When you drill, you try to improve on an aspect in your skillset that you are very weak at. You isolate the subject that you have trouble with and focus your cognitive energy on that single aspect. By doing so, you will reduce the mental load on your brain and be able to improve your weakest points with laser focus. Drilling helps you to remove learning bottlenecks that could keep you from getting better. You break down complex subjects into smaller parts and concentrate on them alone. Once you fully understand how the isolated subjects work, you increase the complexity.

DataCamp offers several opportunities to drill what you have learned, so coding becomes second nature. This will help you to move faster from a beginner to a skilled programmer. One of the easiest ways to drill what you have learned, is to use the Daily Practice exercises that DataCamp offers. These are also available on mobile devices. You practice what you have learned and can concentrate on areas that are the most difficult for you to understand. You can also download the scripts of the courses and go through the parts step by step, that are the most challenging to you.


Be careful not to spend most of your time reading passively. Try to recall what you studied to keep it in your long term memory! Challenge yourself to solve problems and retrieve information without going through your notes or googling the answer.

By doing the exercises after you have been taught the subject by the instructor, you retrieve what you have learned. This helps to keep the information in your long term memory. It is not enough to retrieve what you have learned once. You need to retrieve (use) what you have learned on a regular basis. Good practice is to start working on a project where you need the skills that you have learned. It is also useful to print out the scripts and go through them on a regular basis.


The good thing about how the exercises are done in DataCamp is that you get instant feedback on your performance. You have to code first and then click on the “submit answer” button, after which you get instant information on your performance. If you can’t find the solution by yourself, you can ask for a hint. Even if the hint doesn’t get you on track, you can ask for the answer.


It is important to use what you have learned, so you will keep it in your long term memory. Constant and regular exposure to what you have learned is important. Use what you have learned and make sure it sticks. Use it or lose it!

This is where the DataCamp projects come in handy. They test your skills and force you to use what you have learned in order to be able to answer the questions.

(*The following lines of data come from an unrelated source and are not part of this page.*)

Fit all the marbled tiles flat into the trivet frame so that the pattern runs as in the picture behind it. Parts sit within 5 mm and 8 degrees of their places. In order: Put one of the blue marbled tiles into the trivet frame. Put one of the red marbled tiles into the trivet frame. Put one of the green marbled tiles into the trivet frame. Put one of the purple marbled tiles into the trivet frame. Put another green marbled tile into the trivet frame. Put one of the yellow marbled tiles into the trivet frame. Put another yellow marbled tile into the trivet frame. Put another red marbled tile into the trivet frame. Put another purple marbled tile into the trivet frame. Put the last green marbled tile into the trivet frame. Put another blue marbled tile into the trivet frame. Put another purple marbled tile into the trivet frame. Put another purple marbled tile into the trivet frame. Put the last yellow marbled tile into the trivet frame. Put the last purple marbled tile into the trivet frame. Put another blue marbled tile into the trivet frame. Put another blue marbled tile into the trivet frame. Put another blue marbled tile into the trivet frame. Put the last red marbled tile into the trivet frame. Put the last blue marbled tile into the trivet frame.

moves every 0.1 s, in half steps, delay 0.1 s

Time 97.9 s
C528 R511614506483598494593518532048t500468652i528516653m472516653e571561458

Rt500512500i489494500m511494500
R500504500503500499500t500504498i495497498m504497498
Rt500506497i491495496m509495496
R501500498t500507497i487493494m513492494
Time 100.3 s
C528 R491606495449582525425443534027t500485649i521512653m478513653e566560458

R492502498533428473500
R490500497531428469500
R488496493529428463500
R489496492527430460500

Do you have a deep understanding of what you have learned? Do you understand the core concepts and not just the facts. If you can only repeat information without understanding the underlying concepts and principals, you will not be able to build intuition. If you want to test yourself if you have gained a deeper understanding, then teach it to others our try to explain a concept you are learning to yourself, in your own words.

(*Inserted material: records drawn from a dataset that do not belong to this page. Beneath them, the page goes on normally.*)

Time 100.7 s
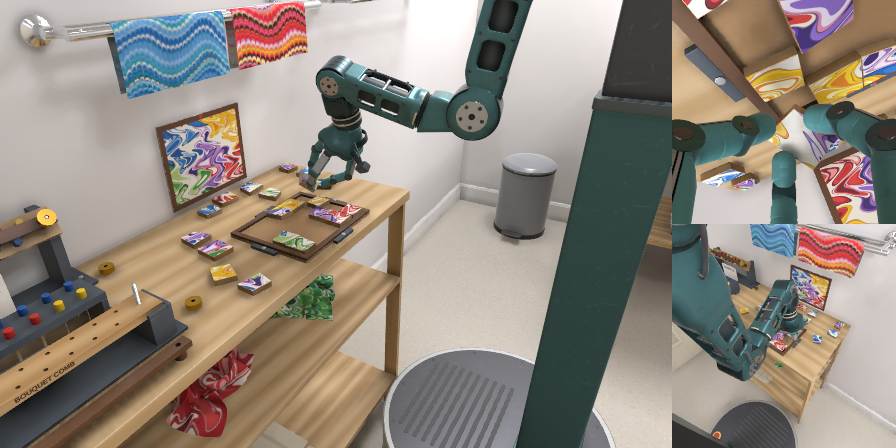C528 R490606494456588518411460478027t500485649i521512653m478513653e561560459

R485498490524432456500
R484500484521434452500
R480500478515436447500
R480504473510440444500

This is a principal that you have to implement by yourself. Nevertheless, DataCamp helps you to gain intuition by presenting a lot of concepts and ideas that you can then explore further. It gives you a lot of challenging questions to think about and shows you methods you can use to solve them.    

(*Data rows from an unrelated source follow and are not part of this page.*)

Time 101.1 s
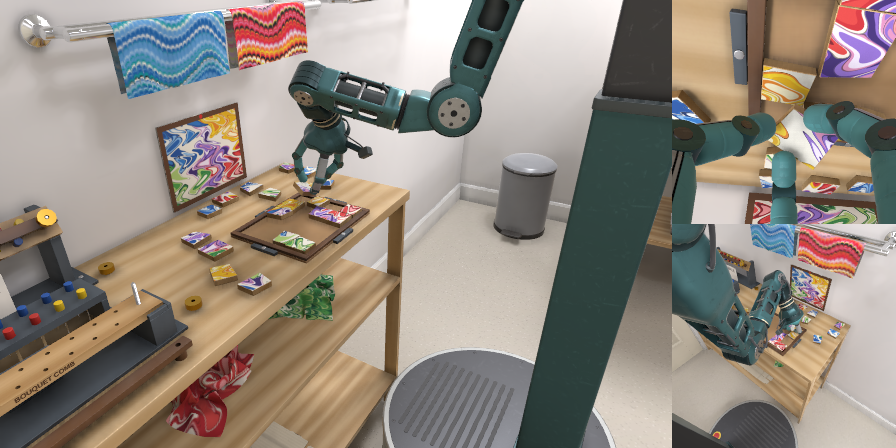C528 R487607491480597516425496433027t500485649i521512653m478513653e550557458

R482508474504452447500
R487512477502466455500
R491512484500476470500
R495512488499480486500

Experimentation is the final principal of ultralearning. This is the one principal where you have to leave DataCamp to further improve!

Experiment with what you have learned. Use the skills you have acquired and try to solve different problem sets with them. Figure out how to solve problems more efficient and effective by looking for more applications. Think outside the box.  Apply your newly acquired skills in the real world.

For example, I successfully use regression to build cost models. I use these in negotiations with suppliers to establish objective criteria for price negotiations. Here, I am able to combine a hybrid set of unrelated skills. I use my domain expertise of supply chain management and combine it with my newly acquired data science skills.